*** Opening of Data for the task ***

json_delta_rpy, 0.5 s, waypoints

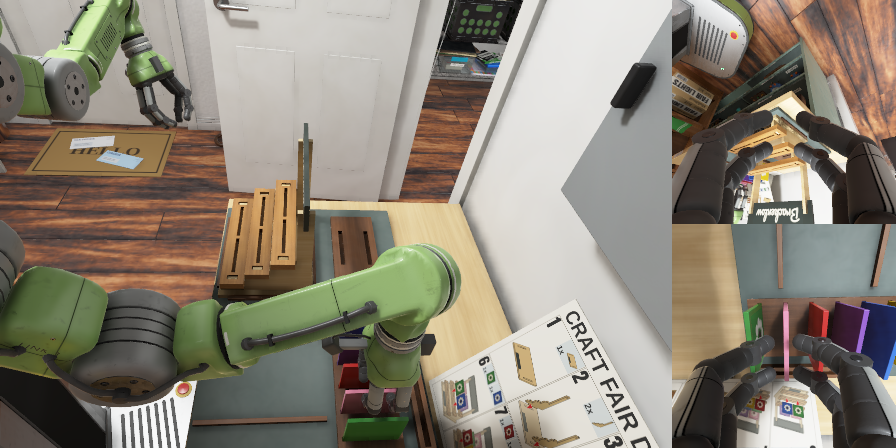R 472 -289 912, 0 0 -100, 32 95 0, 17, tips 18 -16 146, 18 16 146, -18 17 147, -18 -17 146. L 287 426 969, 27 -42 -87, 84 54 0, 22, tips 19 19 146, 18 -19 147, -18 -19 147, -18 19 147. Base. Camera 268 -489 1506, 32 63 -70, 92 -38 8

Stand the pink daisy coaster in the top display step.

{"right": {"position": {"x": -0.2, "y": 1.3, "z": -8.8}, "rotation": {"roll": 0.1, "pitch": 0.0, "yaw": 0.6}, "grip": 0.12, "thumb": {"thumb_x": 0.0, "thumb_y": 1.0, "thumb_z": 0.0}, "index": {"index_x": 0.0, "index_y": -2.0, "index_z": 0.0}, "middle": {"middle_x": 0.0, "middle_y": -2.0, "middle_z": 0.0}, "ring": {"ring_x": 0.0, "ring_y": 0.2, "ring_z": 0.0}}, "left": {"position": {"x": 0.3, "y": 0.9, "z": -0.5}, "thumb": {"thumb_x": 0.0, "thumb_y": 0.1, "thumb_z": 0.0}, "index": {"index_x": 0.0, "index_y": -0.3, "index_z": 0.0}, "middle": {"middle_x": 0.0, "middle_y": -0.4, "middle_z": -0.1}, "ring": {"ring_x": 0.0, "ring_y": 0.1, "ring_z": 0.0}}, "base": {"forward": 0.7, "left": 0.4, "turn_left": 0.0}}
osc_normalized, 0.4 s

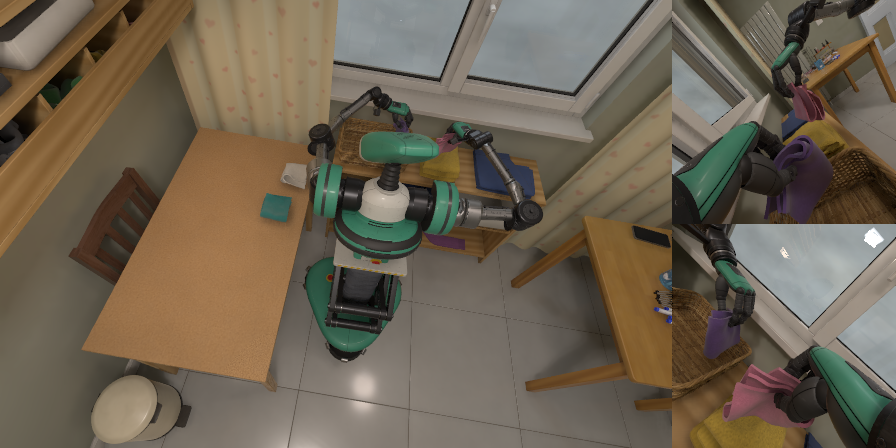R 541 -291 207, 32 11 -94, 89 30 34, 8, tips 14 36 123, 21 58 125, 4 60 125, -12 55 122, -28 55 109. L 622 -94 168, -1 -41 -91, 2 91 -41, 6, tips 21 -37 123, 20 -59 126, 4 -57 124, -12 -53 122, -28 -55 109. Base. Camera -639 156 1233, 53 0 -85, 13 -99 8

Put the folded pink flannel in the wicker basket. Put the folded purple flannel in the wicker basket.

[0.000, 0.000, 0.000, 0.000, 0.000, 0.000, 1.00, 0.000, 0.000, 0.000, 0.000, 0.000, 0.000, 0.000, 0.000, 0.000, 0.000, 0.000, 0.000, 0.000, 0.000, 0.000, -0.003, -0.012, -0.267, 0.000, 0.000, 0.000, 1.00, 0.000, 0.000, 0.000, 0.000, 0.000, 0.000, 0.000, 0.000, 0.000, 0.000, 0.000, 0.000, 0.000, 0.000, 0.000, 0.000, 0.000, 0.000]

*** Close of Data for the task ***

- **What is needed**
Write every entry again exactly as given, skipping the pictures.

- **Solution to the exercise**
json_delta_rpy, 0.5 s, waypoints

R 472 -289 912, 0 0 -100, 32 95 0, 17, tips 18 -16 146, 18 16 146, -18 17 147, -18 -17 146. L 287 426 969, 27 -42 -87, 84 54 0, 22, tips 19 19 146, 18 -19 147, -18 -19 147, -18 19 147. Base. Camera 268 -489 1506, 32 63 -70, 92 -38 8

Stand the pink daisy coaster in the top display step.

{"right": {"position": {"x": -0.2, "y": 1.3, "z": -8.8}, "rotation": {"roll": 0.1, "pitch": 0.0, "yaw": 0.6}, "grip": 0.12, "thumb": {"thumb_x": 0.0, "thumb_y": 1.0, "thumb_z": 0.0}, "index": {"index_x": 0.0, "index_y": -2.0, "index_z": 0.0}, "middle": {"middle_x": 0.0, "middle_y": -2.0, "middle_z": 0.0}, "ring": {"ring_x": 0.0, "ring_y": 0.2, "ring_z": 0.0}}, "left": {"position": {"x": 0.3, "y": 0.9, "z": -0.5}, "thumb": {"thumb_x": 0.0, "thumb_y": 0.1, "thumb_z": 0.0}, "index": {"index_x": 0.0, "index_y": -0.3, "index_z": 0.0}, "middle": {"middle_x": 0.0, "middle_y": -0.4, "middle_z": -0.1}, "ring": {"ring_x": 0.0, "ring_y": 0.1, "ring_z": 0.0}}, "base": {"forward": 0.7, "left": 0.4, "turn_left": 0.0}}
osc_normalized, 0.4 s

R 541 -291 207, 32 11 -94, 89 30 34, 8, tips 14 36 123, 21 58 125, 4 60 125, -12 55 122, -28 55 109. L 622 -94 168, -1 -41 -91, 2 91 -41, 6, tips 21 -37 123, 20 -59 126, 4 -57 124, -12 -53 122, -28 -55 109. Base. Camera -639 156 1233, 53 0 -85, 13 -99 8

Put the folded pink flannel in the wicker basket. Put the folded purple flannel in the wicker basket.

[0.000, 0.000, 0.000, 0.000, 0.000, 0.000, 1.00, 0.000, 0.000, 0.000, 0.000, 0.000, 0.000, 0.000, 0.000, 0.000, 0.000, 0.000, 0.000, 0.000, 0.000, 0.000, -0.003, -0.012, -0.267, 0.000, 0.000, 0.000, 1.00, 0.000, 0.000, 0.000, 0.000, 0.000, 0.000, 0.000, 0.000, 0.000, 0.000, 0.000, 0.000, 0.000, 0.000, 0.000, 0.000, 0.000, 0.000]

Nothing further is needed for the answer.